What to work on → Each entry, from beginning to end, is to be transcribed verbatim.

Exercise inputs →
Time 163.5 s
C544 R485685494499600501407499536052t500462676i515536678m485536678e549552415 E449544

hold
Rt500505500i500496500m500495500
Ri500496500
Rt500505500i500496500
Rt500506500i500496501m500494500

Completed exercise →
Time 163.5 s
C544 R485685494499600501407499536052t500462676i515536678m485536678e549552415 E449544

hold
Rt500505500i500496500m500495500
Ri500496500
Rt500505500i500496500
Rt500506500i500496501m500494500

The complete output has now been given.